Originally published as a featured column in the September/October 2024 Issue of Indoor Comfort Marketing.
Fuel company acquisitions continue to succeed or fail based on the same core principles as they always have. But several factors have changed the playing field. It’s still a nine-inning ballgame, but the outfield fences have been moved back.
While some of these factors — like macroeconomic trends and private equity dynamics — may seem worlds away from the concerns of small business owners looking to buy or sell, the deal landscape is in many ways shaped by the same factors impacting large businesses. According to the latest S&P Global Market Intelligence Data, the pace of lower middle market merger and acquisition activity has slowed significantly in 2024 compared to the boom in 2021 and 2022. In the delivered fuels and HVAC sectors, we are seeing nominal slowdowns in acquisitions due to tightened bank underwriting. Still, acquisitions remain fairly steady. Deals are still getting done, but they’re taking longer, and they’re a bit more challenging to bring to close.
The requirements for getting these deals to close are shifting. Buyers — and subsequently, sellers —are embracing new structures to bring acquisitions across the finish line. The all-cash deal of 2021 is giving way to offers that include a mix of cash and structured payments, reflecting the changing market conditions. And as a rule, we are seeing fewer active buyers in the mix.
The good news is that a steady flow of transactions continues.

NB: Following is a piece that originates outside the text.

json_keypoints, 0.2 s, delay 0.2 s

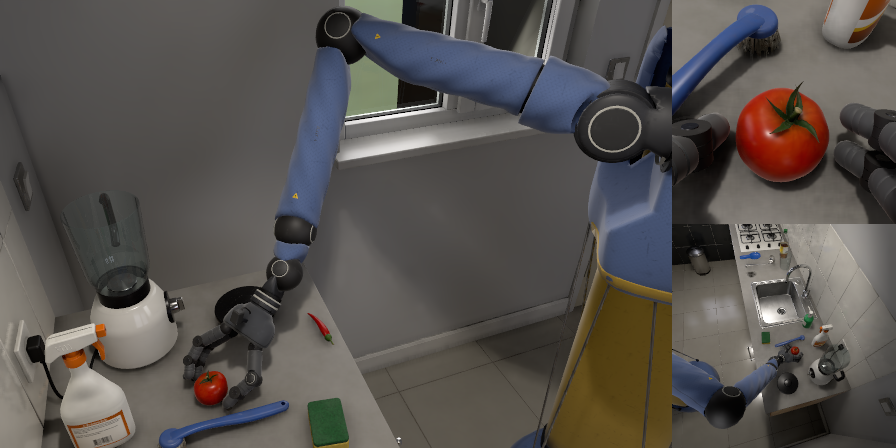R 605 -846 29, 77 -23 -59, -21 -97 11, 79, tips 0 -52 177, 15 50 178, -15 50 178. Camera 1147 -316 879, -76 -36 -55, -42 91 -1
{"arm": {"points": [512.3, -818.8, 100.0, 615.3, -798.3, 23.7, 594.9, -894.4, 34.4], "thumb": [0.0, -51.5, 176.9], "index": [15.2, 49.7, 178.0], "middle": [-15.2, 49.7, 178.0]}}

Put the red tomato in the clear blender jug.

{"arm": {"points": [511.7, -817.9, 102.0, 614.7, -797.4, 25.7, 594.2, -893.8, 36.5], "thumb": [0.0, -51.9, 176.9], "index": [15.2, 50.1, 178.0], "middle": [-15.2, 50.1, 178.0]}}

Given the Federal Reserve’s lower interest rate signals, combined with an abundance of “dry powder” (capital raised but not yet invested) from private equity, the outlook is positive for the rest of the year. However, it will be crucial for fuel and HVAC companies to understand the current financial climate in order to take full advantage.
What to Expect Based on Company Size
EBITDA under $2 million. Companies in this size range encompass most of the delivered fuels and HVAC landscape. Typically, businesses in this category carry revenues below $15 million. They must often be creative to reach an agreement as they strive to complete deals with fewer tools than companies further up the size chain. While offer structures are dependent on the quality of the assets for sale and the financial strength of the buyer, the dominant financing involves “traditional” tools, including personal equity, bank term debt (including SBA-guaranteed loans), equipment lines of credit and commercial mortgages. Compared with earlier this decade, we are seeing a heavier use of seller financing notes and earnout structures to bridge the gap between available bank financing and sellers’ expectations. Earnouts based on achieving targeted EBITDA, gross profit or retained gallons for both fuel and HVAC sellers are now common, especially where there is uncertainty about maintaining historical earnings.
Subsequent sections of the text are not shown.